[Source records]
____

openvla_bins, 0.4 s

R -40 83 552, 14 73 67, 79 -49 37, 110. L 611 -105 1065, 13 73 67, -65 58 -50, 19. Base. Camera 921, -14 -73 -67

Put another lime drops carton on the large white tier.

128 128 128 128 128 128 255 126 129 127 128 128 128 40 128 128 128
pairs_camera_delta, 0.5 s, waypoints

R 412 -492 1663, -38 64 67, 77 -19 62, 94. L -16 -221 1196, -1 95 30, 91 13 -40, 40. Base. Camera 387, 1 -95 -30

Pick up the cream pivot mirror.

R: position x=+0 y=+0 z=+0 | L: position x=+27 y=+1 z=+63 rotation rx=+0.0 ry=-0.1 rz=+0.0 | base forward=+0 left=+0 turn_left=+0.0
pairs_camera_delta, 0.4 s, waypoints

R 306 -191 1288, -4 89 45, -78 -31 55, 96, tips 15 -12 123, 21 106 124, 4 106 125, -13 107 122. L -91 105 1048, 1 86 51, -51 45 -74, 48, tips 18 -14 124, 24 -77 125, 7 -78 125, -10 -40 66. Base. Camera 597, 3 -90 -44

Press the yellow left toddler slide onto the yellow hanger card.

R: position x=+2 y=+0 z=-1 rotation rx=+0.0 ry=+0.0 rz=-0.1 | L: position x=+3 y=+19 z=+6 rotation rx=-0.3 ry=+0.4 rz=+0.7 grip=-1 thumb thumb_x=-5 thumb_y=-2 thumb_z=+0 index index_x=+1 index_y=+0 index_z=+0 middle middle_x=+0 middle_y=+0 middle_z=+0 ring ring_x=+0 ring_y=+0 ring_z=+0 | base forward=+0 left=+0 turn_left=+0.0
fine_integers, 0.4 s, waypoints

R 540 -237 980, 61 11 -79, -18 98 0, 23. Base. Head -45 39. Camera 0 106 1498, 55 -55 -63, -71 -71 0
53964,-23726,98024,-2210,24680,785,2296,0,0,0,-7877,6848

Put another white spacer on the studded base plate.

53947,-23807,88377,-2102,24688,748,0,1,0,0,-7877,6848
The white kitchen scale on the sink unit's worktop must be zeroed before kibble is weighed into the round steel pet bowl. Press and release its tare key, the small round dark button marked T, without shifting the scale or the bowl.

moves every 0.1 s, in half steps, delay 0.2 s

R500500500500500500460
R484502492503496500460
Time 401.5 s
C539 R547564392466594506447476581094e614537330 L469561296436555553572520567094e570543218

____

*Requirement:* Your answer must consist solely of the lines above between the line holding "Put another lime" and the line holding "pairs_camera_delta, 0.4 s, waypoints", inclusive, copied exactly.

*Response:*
Put another lime drops carton on the large white tier.

128 128 128 128 128 128 255 126 129 127 128 128 128 40 128 128 128
pairs_camera_delta, 0.5 s, waypoints

R 412 -492 1663, -38 64 67, 77 -19 62, 94. L -16 -221 1196, -1 95 30, 91 13 -40, 40. Base. Camera 387, 1 -95 -30

Pick up the cream pivot mirror.

R: position x=+0 y=+0 z=+0 | L: position x=+27 y=+1 z=+63 rotation rx=+0.0 ry=-0.1 rz=+0.0 | base forward=+0 left=+0 turn_left=+0.0
pairs_camera_delta, 0.4 s, waypoints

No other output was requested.